10/17/2012

Chile’s student leaders to receive international human rights award

Student movement leaders Camila Vallejo and Noam Titelman
will accept an award from the Institute for Policy Studies on
behalf of the movement Wednesday.
Leaders from Chile’s student movement are set to receive the 2012 International Letelier-Moffitt Human Rights Award, presented by the Institute for Policy Studies (IPS), in Washington D.C. Wednesday.

Camila Vallejo and Noam Titelman, representatives of the country’s two most influential student federations, will accept the award on behalf of the broader movement.

“We have been inspired not just by the action of the Chilean students, but by their ideas – ideas toward true democracy and changing the system so that it works for the many, not just the few,” IPS Director John Cavanagh told The Santiago Times. “Chilean struggles have been in our hearts for a long time.”

The Chilean student movement has been active consistently since mid-2011, as students, parents and teachers have fought for education reform in Chile.

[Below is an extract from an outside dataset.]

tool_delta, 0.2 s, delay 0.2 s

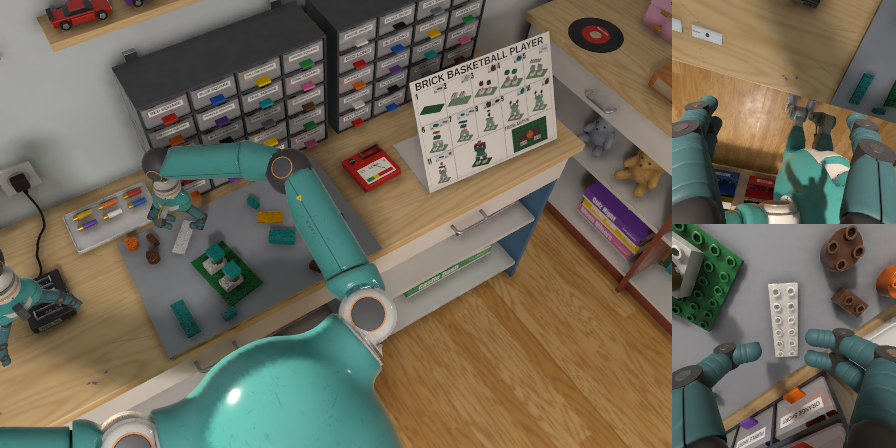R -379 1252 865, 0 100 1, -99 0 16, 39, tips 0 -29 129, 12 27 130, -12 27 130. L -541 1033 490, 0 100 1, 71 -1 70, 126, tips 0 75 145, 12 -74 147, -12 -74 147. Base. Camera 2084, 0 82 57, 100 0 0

Student marches continue to draw thousands of protesters, though they are also frequently marred by violence.

“During 2011 we saw almost all schools and universities paralyzed for almost six months, over one million people marching in the streets and students willingly losing their academic year,” Titelman told Democracy Now. “All of this is because something is obviously not working with this extremely privatized educational system.”

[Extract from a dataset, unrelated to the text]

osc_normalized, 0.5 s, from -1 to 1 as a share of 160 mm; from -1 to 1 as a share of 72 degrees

Vallejo, vice president of the Student Federation of Unversidad de Chile (FECH), and Titelman, president of the Santiago Catholic University Student Federation, traveled to the United States on Monday to meet with student groups at New York University and City University of New York.

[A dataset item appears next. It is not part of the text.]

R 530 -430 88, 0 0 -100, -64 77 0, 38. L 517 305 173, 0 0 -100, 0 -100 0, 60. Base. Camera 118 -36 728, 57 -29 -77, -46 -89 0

As part of a speaking tour facilitated by IPS, the two student leaders will also visit American University in Washington D.C. and Harvard University in Boston where they will discuss education reform in Chile, students organizing in Chile and how these relate to students organizing in the United States.

Cavanagh said IPS hopes this global recognition and speaking tour will “spur further conversation and collaboration in the global student movement.”